Ketua KPU Kabupaten Lombok Utara, Nizamudin, menjelaskan bahwa proses verifikasi tersebut berakhir pada 30 Desember 2025. Pelaksanaannya merujuk pada Keputusan KPU Nomor 1365 Tahun 2023 yang telah diperbarui melalui Keputusan KPU Nomor 658 Tahun 2024. Dari total 76 partai politik nasional yang terdaftar dalam Sistem Informasi Partai Politik (Sipol), hanya enam parpol yang aktif melakukan pemutakhiran data pada periode ini.
“Hasil evaluasi menunjukkan hanya dua parpol yang dinyatakan sesuai, sementara empat lainnya belum sesuai,” ujar Nizamudin pada Jumat (02/01/2026).
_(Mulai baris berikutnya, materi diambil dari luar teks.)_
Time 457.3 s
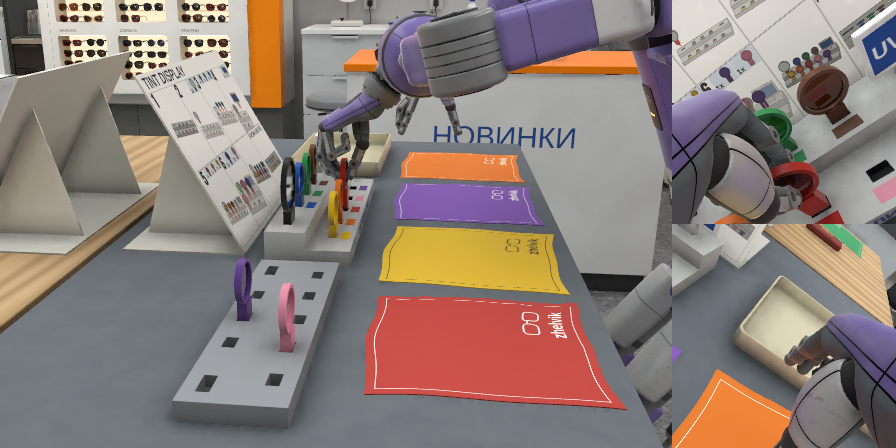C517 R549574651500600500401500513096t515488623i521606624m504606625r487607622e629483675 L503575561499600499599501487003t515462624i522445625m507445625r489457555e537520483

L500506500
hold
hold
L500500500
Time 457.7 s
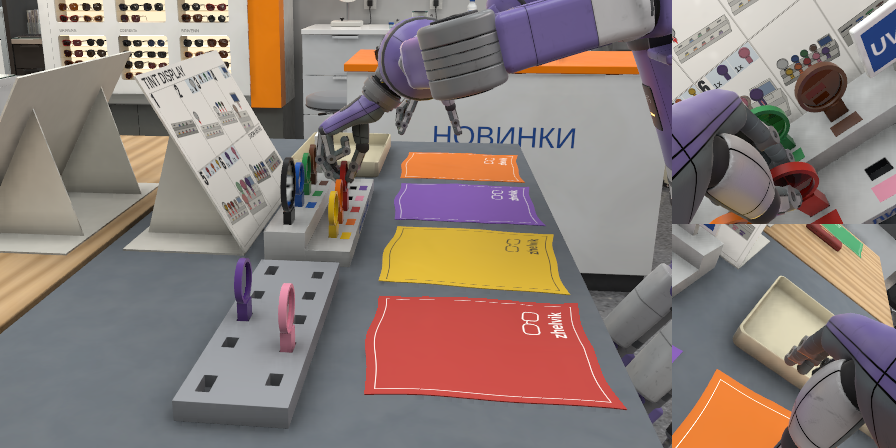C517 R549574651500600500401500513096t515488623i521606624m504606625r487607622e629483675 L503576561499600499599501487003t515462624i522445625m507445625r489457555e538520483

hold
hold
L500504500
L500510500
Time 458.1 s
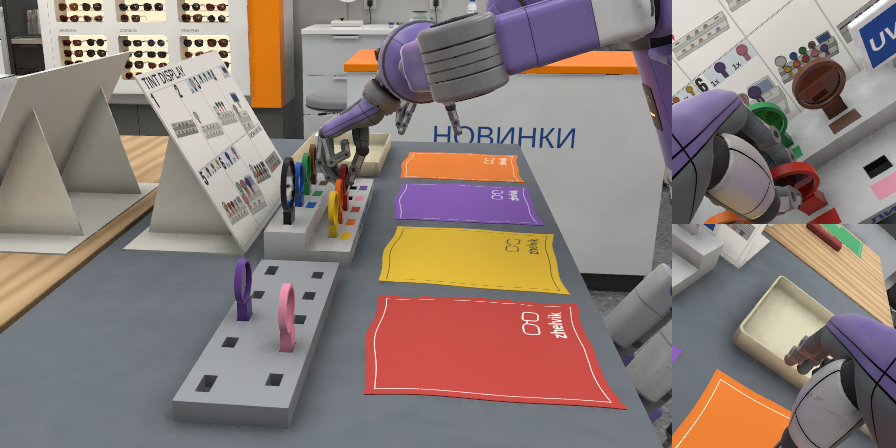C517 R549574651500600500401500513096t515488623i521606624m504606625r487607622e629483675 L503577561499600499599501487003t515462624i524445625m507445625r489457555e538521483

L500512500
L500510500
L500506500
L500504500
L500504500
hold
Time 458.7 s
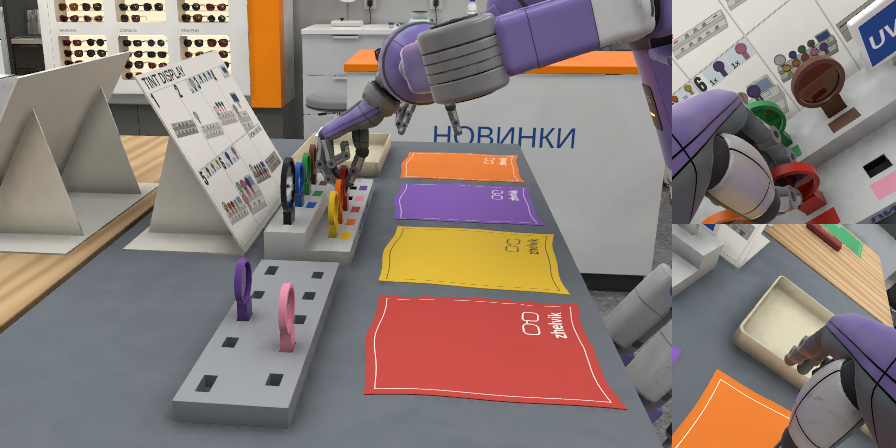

Berdasarkan data KPU Lombok Utara, partai politik yang dinyatakan telah memenuhi standar kesesuaian adalah Partai Perindo dan Partai Ummat. Sementara itu, empat partai lainnya yang belum sesuai meliputi Partai Keadilan Sejahtera (PKS), Partai Solidaritas Indonesia (PSI), Partai Gerindra, dan Partai Bulan Bintang (PBB).
Penyebab Ketidaksesuaian Data
Ketidaksesuaian tersebut dipicu oleh sejumlah catatan krusial yang ditemukan selama proses verifikasi. Masalah utama terletak pada administrasi di Sipol, di mana ditemukan ketidaksinkronan antara dokumen fisik dan data digital yang diunggah ke sistem.
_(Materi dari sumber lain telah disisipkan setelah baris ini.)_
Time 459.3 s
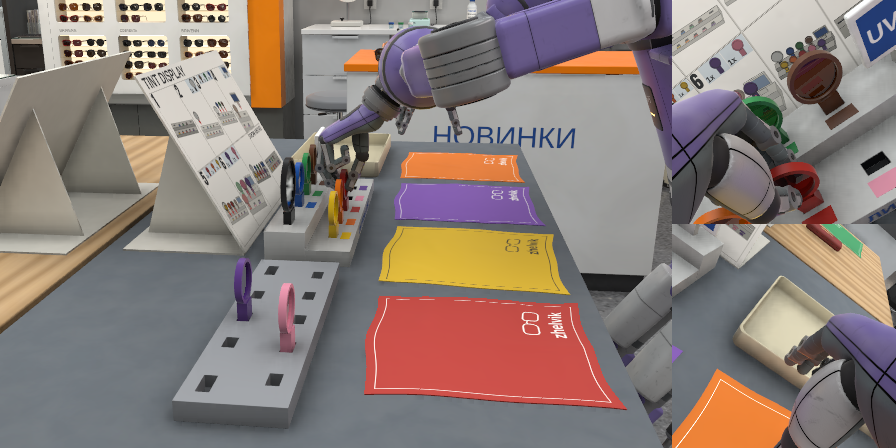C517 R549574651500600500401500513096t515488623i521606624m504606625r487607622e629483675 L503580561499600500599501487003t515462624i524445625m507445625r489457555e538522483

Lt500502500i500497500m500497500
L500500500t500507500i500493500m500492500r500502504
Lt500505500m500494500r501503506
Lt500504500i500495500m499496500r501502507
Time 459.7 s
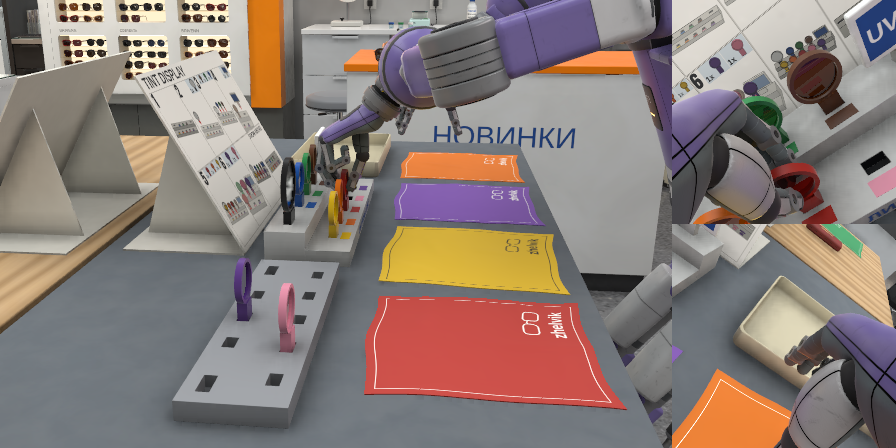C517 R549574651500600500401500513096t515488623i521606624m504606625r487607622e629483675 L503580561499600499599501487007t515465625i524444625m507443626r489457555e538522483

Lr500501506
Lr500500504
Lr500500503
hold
“Kami menemukan adanya perbedaan nomor Surat Keputusan (SK) kepengurusan antara yang diunggah di Sipol dengan dokumen fisik. Selain itu, jumlah kepengurusan dalam SK seringkali tidak sama dengan yang terinput di sistem,” beber Nizamudin.
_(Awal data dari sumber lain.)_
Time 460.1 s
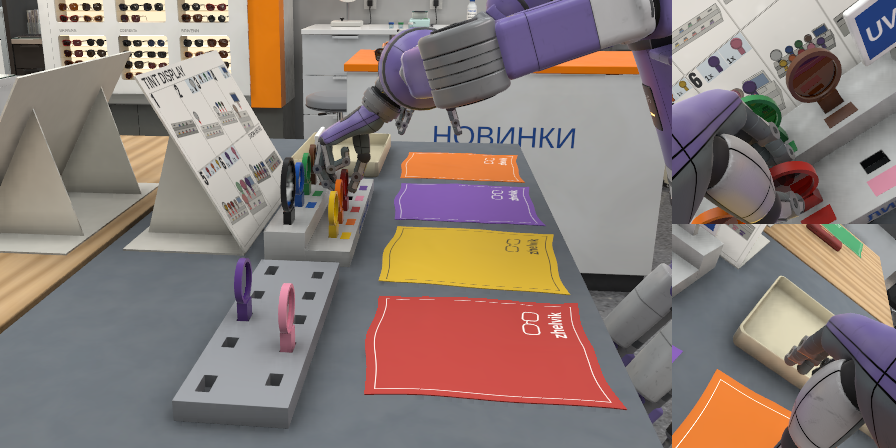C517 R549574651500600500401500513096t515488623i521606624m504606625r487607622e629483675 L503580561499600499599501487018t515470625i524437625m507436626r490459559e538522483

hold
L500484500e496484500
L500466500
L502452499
Selain aspek administrasi, KPU KLU juga menyoroti pembaruan dokumen kepengurusan. Sejumlah partai masih menggunakan dokumen lama dalam proses pemutakhiran data tahun 2025. KPU juga mencatat persoalan keterwakilan perempuan dalam struktur kepengurusan yang belum konsisten.
“Angkanya masih fluktuatif, berkisar antara 0 persen hingga 33,33 persen. Padahal ketentuan mewajibkan keterwakilan perempuan minimal 30 persen,” katanya.
Nizamudin menegaskan bahwa seluruh temuan dan catatan hasil verifikasi telah dimasukkan ke dalam sistem Sipol agar dapat ditindaklanjuti oleh masing-masing partai politik. “Penyebab ketidaksesuaian ini sudah kami rincikan di Sipol. Kami berharap partai politik segera mencermati dan memperbaiki kekurangan internal mereka, sehingga kualitas dan akurasi data parpol di Lombok Utara semakin baik,” tutup Nizamudin.